Closed imurs34 closed 5 years ago
Hi @imurs34, thank you for your interest in our project!
Regarding anomaly detection, I had uploaded slides and paper to the repo, detailing applications on how to use HON for specific types of anomalies.
Note that HON itself is not meant to be an anomaly detection algorithm; what was illustrated in the paper is that there are certain types of anomalies (change-points, or sophisticated attacks, whichever way you see it) that, once represented as the first-order network, can no longer be detected using standard anomaly detection algorithms for dynamic networks.
You can choose any distance metric you want. Equation (1) is the most commonly used weight distance. I have uploaded an old snippet of the implementation of graph diff for your reference link. The code was written a couple of years ago (read: bad implementation) and has hard-coded paths (read: you need to update). Still, hope it can be helpful. Mandana Saebi @msaebi has implemented other distance measures in a recent revision.
A better way to handle graph operations is using packages like NetworkX, which has many functions built-in. Link
Let us know if this answers your question.

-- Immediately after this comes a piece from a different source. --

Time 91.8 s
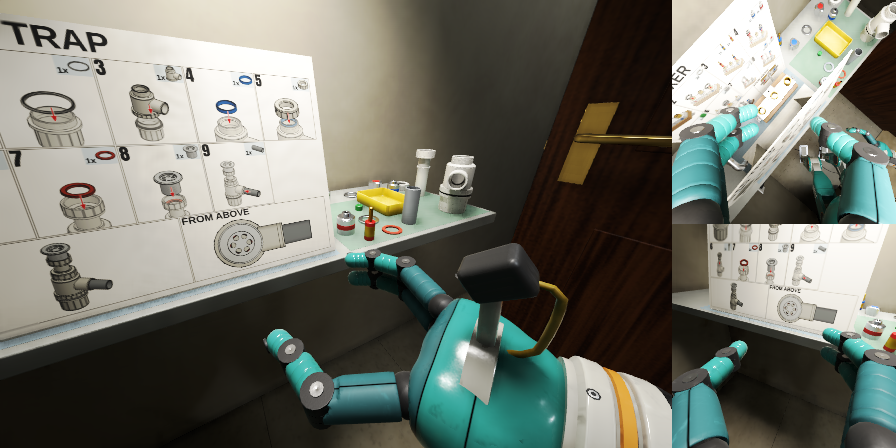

Oh, thank you for your kind and prompt reply! The code you provided is really helpful! NetworkX seems powerful and relevant to my project as well. I'll come back if I need additional explanation in implementing your code, I cannot thank you enough! I'm very impressed by your continuous effort to make your project more accessible and available to more people.
Thanks agian :)!
Hi, thank you for your wonderful project! I've got a question on detecting anomaly, so how can I use the output to detect anomaly in my data? Is there any code that I can measure the distances?
Again, thank you for sharing your great work!